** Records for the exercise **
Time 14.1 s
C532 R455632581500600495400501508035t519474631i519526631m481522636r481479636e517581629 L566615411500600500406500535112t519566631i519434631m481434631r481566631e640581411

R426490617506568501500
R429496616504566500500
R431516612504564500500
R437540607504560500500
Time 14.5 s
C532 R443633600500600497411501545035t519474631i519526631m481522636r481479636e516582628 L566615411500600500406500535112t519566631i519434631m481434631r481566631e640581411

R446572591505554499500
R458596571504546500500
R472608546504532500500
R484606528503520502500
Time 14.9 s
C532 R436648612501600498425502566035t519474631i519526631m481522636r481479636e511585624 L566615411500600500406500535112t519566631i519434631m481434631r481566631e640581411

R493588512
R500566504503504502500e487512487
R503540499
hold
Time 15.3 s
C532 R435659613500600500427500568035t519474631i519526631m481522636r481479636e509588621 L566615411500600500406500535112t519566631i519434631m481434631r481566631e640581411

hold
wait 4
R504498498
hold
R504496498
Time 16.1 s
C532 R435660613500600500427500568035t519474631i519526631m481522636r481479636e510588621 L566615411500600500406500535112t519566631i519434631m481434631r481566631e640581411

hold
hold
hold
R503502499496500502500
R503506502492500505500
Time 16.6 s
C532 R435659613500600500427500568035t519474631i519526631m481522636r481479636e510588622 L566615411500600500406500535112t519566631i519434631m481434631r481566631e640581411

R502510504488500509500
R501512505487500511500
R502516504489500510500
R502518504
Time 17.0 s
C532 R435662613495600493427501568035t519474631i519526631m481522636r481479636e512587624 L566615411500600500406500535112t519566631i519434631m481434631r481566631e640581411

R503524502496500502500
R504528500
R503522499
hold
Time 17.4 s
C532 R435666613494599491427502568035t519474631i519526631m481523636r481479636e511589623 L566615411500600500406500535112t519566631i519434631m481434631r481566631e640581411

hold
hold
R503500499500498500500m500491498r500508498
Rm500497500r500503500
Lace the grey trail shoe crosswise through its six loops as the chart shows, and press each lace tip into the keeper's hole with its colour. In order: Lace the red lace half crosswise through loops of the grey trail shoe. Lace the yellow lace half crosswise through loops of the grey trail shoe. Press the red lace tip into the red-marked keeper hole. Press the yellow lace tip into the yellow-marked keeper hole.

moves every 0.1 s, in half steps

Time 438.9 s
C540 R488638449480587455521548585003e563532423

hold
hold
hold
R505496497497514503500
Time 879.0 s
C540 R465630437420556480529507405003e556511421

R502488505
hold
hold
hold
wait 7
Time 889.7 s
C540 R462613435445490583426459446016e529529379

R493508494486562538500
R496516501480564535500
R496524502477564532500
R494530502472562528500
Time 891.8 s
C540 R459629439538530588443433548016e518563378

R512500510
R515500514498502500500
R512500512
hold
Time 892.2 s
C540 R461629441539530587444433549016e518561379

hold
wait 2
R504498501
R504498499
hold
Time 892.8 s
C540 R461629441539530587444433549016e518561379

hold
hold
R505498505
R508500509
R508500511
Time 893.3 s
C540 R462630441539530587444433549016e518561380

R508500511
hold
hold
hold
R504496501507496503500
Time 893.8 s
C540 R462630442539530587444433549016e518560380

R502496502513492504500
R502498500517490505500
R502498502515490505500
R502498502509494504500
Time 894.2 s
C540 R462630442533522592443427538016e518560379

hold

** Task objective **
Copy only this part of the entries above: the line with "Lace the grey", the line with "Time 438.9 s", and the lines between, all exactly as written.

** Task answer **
Lace the grey trail shoe crosswise through its six loops as the chart shows, and press each lace tip into the keeper's hole with its colour. In order: Lace the red lace half crosswise through loops of the grey trail shoe. Lace the yellow lace half crosswise through loops of the grey trail shoe. Press the red lace tip into the red-marked keeper hole. Press the yellow lace tip into the yellow-marked keeper hole.

moves every 0.1 s, in half steps

Time 438.9 s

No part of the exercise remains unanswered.